21.4 Part 3: A geom

In many cases a Stat-centred approach is sufficient, for example, many of the graphic primitives provided by the ggforce package are Stats. But we need to go further with the spring geom because the tension and diameter aesthetics need specified in units that are unrelated to the coordinate system. Consequently, we’ll rewrite our geom to be a proper Geom extension.

21.4.1 Geom extensions

As discussed in Section 20, there are many similarities between Stat and Geom extensions.

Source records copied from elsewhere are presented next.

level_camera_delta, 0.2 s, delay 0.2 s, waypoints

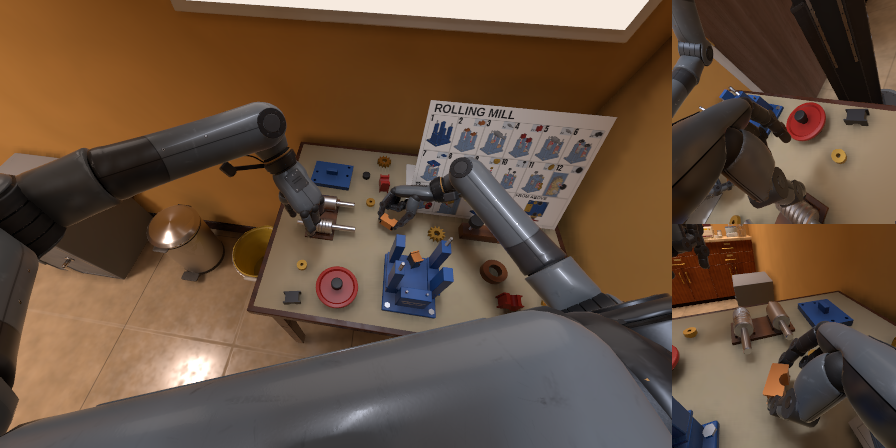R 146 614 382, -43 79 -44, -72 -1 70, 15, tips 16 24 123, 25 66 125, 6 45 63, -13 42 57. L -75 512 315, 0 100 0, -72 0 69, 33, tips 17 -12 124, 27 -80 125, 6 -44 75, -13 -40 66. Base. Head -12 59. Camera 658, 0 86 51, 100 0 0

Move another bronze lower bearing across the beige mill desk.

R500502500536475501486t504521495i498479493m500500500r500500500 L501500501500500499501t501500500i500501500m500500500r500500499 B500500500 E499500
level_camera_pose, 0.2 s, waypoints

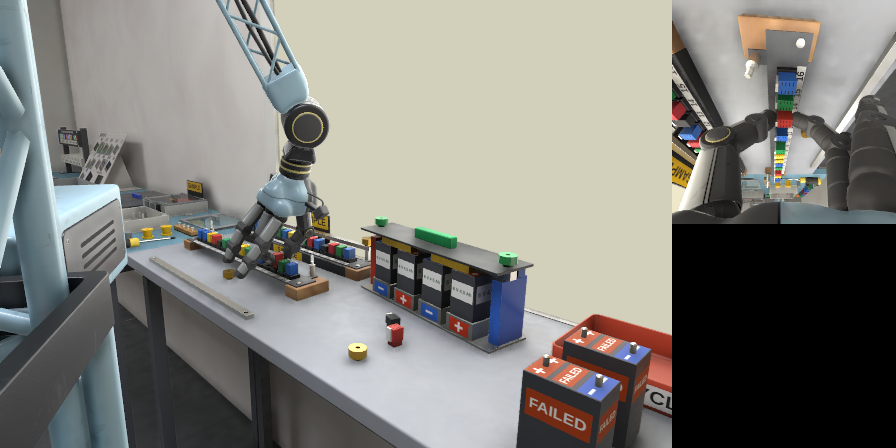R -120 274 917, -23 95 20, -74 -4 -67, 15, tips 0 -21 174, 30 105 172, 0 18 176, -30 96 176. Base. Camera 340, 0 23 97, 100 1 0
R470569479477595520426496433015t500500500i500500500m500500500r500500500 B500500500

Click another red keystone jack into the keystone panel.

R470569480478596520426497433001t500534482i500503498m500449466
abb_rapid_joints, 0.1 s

The biggest difference is that Stat extensions return a modified version of the input data, whereas Geom extensions return graphical objects (technically, grid grobs; more on that later).

Since our geom is a special type of a path, we can get pretty far by simply extending GeomPath and modifying the data before it is rendered:

GeomSpring <- ggproto("GeomSpring", GeomPath,
  ...,
  setup_data = function(data, params) {
    cols_to_keep <- setdiff(names(data), c("x", "y", "xend", "yend"))
    springs <- lapply(seq_len(nrow(data)), function(i) {
      spring_path <- create_spring(
        data$x[i], data$y[i], data$xend[i], data$yend[i], 
        diameter = data$diameter[i],
        tension = data$tension[i], 
        n = params$n
      )
      spring_path <- cbind(spring_path, unclass(data[i, cols_to_keep]))
      spring_path$group <- i
      spring_path
    })
    do.call(rbind, springs)
  },
  ...
)

Here we override the the setup_data() method, applying create_spring() to each row. This is simple, but isn’t really an improvement over our StatSpring approach because setup_data() is called before the default and set aesthetics are added to the data, so it will only work if everything is defined within aes().

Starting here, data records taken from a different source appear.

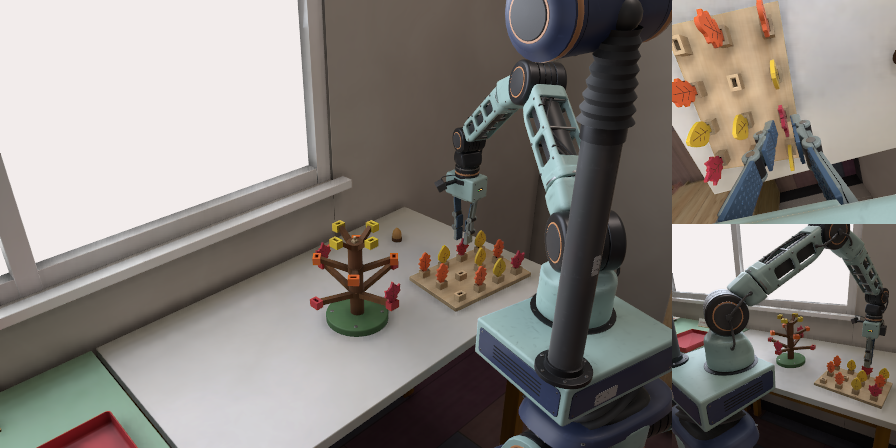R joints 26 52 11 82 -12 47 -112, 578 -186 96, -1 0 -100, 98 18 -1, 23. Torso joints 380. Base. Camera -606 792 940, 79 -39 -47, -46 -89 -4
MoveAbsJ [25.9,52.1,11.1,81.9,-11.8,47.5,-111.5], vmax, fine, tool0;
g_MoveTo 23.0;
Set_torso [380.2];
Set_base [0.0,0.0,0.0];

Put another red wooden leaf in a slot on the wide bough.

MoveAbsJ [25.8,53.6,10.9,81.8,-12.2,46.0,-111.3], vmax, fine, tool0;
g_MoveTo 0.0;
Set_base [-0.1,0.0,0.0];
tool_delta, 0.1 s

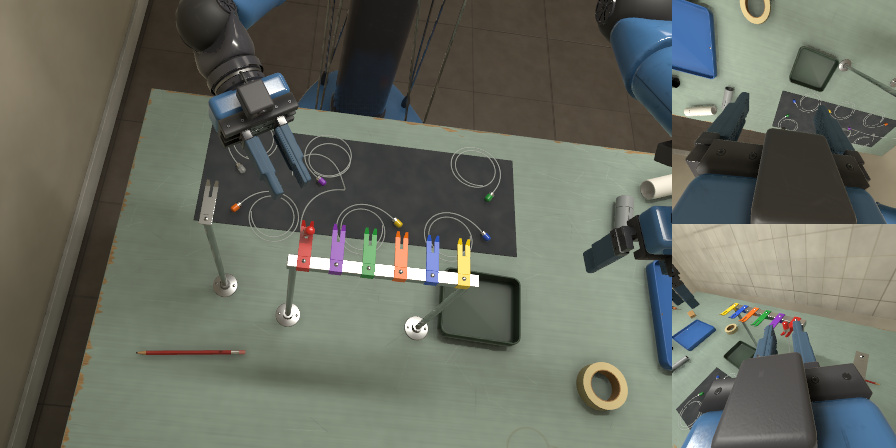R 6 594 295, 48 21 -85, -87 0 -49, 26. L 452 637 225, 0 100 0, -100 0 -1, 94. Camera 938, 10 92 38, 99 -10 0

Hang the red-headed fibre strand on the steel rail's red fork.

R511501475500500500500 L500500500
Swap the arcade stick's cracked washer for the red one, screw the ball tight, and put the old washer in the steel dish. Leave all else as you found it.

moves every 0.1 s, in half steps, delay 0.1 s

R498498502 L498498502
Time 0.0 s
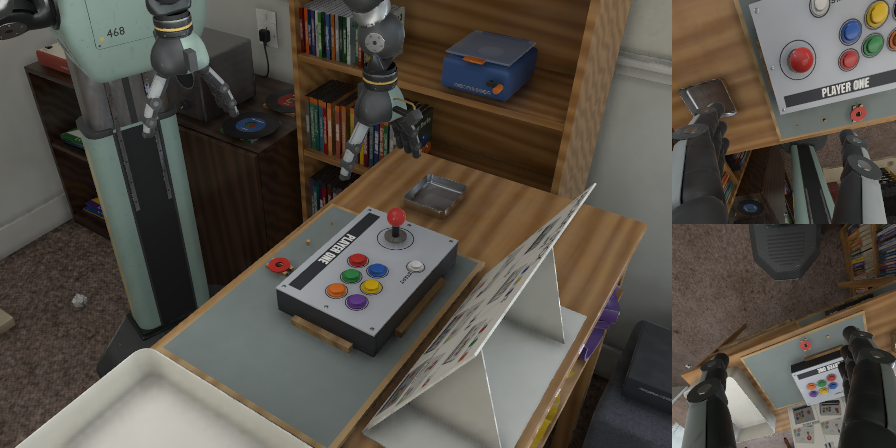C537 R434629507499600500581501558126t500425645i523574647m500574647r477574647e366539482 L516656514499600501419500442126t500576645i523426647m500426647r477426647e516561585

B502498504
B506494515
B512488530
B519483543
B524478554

To make things better, we’ll need to move our data manipulation into the draw_*() methods. Fortunately, we can re-use the GeomPath implementation so we don’t yet have to learn about exactly what type of output we need to produce:

GeomSpring <- ggproto("GeomSpring", Geom,
  setup_data = function(data, params) {
    if (is.null(data$group)) {
      data$group <- seq_len(nrow(data))
    }
    if (anyDuplicated(data$group)) {
      data$group <- paste(data$group, seq_len(nrow(data)), sep = "-")
    }
    data
  },
  draw_panel = function(data, panel_params, coord, n = 50, arrow = NULL,
                        lineend = "butt", linejoin = "round", linemitre = 10,
                        na.rm = FALSE) {
    cols_to_keep <- setdiff(names(data), c("x", "y", "xend", "yend"))
    springs <- lapply(seq_len(nrow(data)), function(i) {
      spring_path <- create_spring(data$x[i], data$y[i], data$xend[i], 
                                   data$yend[i], data$diameter[i],
                                   data$tension[i], n)
      cbind(spring_path, unclass(data[i, cols_to_keep]))
    })
    springs <- do.call(rbind, springs)
    GeomPath$draw_panel(
      data = springs, 
      panel_params = panel_params, 
      coord = coord, 
      arrow = arrow, 
      lineend = lineend, 
      linejoin = linejoin, 
      linemitre = linemitre, 
      na.rm = na.rm
    )
  },
  required_aes = c("x", "y", "xend", "yend"),
  default_aes = aes(
    colour = "black", 
    size = 0.5, 
    linetype = 1L, 
    alpha = NA, 
    diameter = 1, 
    tension = 0.75
  )
)

Developers used to object-oriented design may frown upon this design where we call the method of another kindred object directly (GeomPath$draw_panel()), but since Geom objects are stateless this is as safe as subclassing GeomPath and calling the parent method. You can see this approach all over the place in the ggplot2 source code.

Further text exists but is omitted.